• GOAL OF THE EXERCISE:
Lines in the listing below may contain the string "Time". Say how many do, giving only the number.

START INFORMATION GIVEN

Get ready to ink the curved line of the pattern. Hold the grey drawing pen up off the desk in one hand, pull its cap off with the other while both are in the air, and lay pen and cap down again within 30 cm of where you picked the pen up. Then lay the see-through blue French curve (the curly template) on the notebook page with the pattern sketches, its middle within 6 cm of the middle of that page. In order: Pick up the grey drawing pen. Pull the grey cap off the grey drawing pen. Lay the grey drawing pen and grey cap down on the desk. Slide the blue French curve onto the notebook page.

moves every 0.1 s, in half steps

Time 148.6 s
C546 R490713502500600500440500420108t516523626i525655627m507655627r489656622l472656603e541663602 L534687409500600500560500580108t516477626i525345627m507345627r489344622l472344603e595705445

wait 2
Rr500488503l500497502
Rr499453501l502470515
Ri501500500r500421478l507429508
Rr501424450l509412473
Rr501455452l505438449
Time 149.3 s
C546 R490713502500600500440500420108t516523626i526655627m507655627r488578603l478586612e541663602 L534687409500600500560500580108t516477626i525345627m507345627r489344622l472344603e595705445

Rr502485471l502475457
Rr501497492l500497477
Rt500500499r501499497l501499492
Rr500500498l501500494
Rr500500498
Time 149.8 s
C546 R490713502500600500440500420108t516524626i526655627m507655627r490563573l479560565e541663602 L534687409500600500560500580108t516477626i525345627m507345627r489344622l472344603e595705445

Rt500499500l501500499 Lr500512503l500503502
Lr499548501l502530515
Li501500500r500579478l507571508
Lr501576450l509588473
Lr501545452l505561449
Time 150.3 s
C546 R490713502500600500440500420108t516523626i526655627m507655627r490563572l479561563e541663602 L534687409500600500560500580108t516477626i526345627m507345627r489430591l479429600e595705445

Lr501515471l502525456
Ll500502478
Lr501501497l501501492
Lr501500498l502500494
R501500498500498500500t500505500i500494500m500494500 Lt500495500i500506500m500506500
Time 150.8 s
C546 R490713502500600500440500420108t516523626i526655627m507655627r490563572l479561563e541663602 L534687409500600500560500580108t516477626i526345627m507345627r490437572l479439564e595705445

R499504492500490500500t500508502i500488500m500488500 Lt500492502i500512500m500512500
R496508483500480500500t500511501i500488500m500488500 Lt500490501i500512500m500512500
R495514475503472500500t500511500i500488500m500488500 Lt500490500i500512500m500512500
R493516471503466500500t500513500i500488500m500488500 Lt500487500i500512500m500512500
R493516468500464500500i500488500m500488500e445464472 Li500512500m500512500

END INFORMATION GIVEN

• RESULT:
5